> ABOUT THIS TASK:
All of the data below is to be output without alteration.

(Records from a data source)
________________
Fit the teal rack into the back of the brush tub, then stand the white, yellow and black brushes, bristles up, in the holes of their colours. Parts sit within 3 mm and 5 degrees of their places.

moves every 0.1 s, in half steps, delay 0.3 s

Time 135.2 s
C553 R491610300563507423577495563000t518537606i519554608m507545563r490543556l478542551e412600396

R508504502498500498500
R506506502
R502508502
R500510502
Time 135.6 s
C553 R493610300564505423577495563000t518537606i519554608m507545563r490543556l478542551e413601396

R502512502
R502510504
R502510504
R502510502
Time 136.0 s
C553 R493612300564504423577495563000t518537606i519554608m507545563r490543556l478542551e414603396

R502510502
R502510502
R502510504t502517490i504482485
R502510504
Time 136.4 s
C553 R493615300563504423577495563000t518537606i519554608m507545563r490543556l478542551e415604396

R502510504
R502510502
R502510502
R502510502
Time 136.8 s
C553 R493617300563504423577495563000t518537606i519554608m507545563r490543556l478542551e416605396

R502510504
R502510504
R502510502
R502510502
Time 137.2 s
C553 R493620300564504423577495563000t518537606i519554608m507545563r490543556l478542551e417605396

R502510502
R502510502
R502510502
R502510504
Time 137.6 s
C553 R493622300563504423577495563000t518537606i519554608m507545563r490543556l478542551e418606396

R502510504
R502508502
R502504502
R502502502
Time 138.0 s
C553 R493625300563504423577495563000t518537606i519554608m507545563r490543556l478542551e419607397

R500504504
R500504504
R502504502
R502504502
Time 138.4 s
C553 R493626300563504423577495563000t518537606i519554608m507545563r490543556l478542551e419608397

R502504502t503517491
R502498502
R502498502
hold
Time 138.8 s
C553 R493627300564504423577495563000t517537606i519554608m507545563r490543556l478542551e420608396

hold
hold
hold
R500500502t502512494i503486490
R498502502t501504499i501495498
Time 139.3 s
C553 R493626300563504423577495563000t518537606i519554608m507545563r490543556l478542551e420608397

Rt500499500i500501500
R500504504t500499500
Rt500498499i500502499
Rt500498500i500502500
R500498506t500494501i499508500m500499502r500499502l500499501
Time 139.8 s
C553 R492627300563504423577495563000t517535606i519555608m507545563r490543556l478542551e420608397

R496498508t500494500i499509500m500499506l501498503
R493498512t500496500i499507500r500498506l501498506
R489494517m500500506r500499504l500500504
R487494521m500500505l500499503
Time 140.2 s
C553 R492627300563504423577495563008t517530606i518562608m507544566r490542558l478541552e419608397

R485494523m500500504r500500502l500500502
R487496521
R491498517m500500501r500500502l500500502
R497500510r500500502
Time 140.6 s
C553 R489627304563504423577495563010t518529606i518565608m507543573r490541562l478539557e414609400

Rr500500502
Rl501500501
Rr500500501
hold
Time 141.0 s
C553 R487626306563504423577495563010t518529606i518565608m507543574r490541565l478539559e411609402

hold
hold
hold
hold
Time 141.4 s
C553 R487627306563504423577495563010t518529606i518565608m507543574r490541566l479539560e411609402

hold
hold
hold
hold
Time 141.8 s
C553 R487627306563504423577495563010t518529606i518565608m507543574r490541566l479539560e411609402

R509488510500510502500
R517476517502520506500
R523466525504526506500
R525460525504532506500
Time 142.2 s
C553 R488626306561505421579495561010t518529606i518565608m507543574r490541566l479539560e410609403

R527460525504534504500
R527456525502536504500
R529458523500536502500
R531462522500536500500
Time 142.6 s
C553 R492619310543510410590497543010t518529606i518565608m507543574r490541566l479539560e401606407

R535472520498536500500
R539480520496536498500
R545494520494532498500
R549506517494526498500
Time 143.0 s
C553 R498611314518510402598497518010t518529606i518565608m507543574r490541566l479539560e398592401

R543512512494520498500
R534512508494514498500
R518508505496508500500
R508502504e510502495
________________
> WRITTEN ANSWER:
Fit the teal rack into the back of the brush tub, then stand the white, yellow and black brushes, bristles up, in the holes of their colours. Parts sit within 3 mm and 5 degrees of their places.

moves every 0.1 s, in half steps, delay 0.3 s

Time 135.2 s
C553 R491610300563507423577495563000t518537606i519554608m507545563r490543556l478542551e412600396

R508504502498500498500
R506506502
R502508502
R500510502
Time 135.6 s
C553 R493610300564505423577495563000t518537606i519554608m507545563r490543556l478542551e413601396

R502512502
R502510504
R502510504
R502510502
Time 136.0 s
C553 R493612300564504423577495563000t518537606i519554608m507545563r490543556l478542551e414603396

R502510502
R502510502
R502510504t502517490i504482485
R502510504
Time 136.4 s
C553 R493615300563504423577495563000t518537606i519554608m507545563r490543556l478542551e415604396

R502510504
R502510502
R502510502
R502510502
Time 136.8 s
C553 R493617300563504423577495563000t518537606i519554608m507545563r490543556l478542551e416605396

R502510504
R502510504
R502510502
R502510502
Time 137.2 s
C553 R493620300564504423577495563000t518537606i519554608m507545563r490543556l478542551e417605396

R502510502
R502510502
R502510502
R502510504
Time 137.6 s
C553 R493622300563504423577495563000t518537606i519554608m507545563r490543556l478542551e418606396

R502510504
R502508502
R502504502
R502502502
Time 138.0 s
C553 R493625300563504423577495563000t518537606i519554608m507545563r490543556l478542551e419607397

R500504504
R500504504
R502504502
R502504502
Time 138.4 s
C553 R493626300563504423577495563000t518537606i519554608m507545563r490543556l478542551e419608397

R502504502t503517491
R502498502
R502498502
hold
Time 138.8 s
C553 R493627300564504423577495563000t517537606i519554608m507545563r490543556l478542551e420608396

hold
hold
hold
R500500502t502512494i503486490
R498502502t501504499i501495498
Time 139.3 s
C553 R493626300563504423577495563000t518537606i519554608m507545563r490543556l478542551e420608397

Rt500499500i500501500
R500504504t500499500
Rt500498499i500502499
Rt500498500i500502500
R500498506t500494501i499508500m500499502r500499502l500499501
Time 139.8 s
C553 R492627300563504423577495563000t517535606i519555608m507545563r490543556l478542551e420608397

R496498508t500494500i499509500m500499506l501498503
R493498512t500496500i499507500r500498506l501498506
R489494517m500500506r500499504l500500504
R487494521m500500505l500499503
Time 140.2 s
C553 R492627300563504423577495563008t517530606i518562608m507544566r490542558l478541552e419608397

R485494523m500500504r500500502l500500502
R487496521
R491498517m500500501r500500502l500500502
R497500510r500500502
Time 140.6 s
C553 R489627304563504423577495563010t518529606i518565608m507543573r490541562l478539557e414609400

Rr500500502
Rl501500501
Rr500500501
hold
Time 141.0 s
C553 R487626306563504423577495563010t518529606i518565608m507543574r490541565l478539559e411609402

hold
hold
hold
hold
Time 141.4 s
C553 R487627306563504423577495563010t518529606i518565608m507543574r490541566l479539560e411609402

hold
hold
hold
hold
Time 141.8 s
C553 R487627306563504423577495563010t518529606i518565608m507543574r490541566l479539560e411609402

R509488510500510502500
R517476517502520506500
R523466525504526506500
R525460525504532506500
Time 142.2 s
C553 R488626306561505421579495561010t518529606i518565608m507543574r490541566l479539560e410609403

R527460525504534504500
R527456525502536504500
R529458523500536502500
R531462522500536500500
Time 142.6 s
C553 R492619310543510410590497543010t518529606i518565608m507543574r490541566l479539560e401606407

R535472520498536500500
R539480520496536498500
R545494520494532498500
R549506517494526498500
Time 143.0 s
C553 R498611314518510402598497518010t518529606i518565608m507543574r490541566l479539560e398592401

R543512512494520498500
R534512508494514498500
R518508505496508500500
R508502504e510502495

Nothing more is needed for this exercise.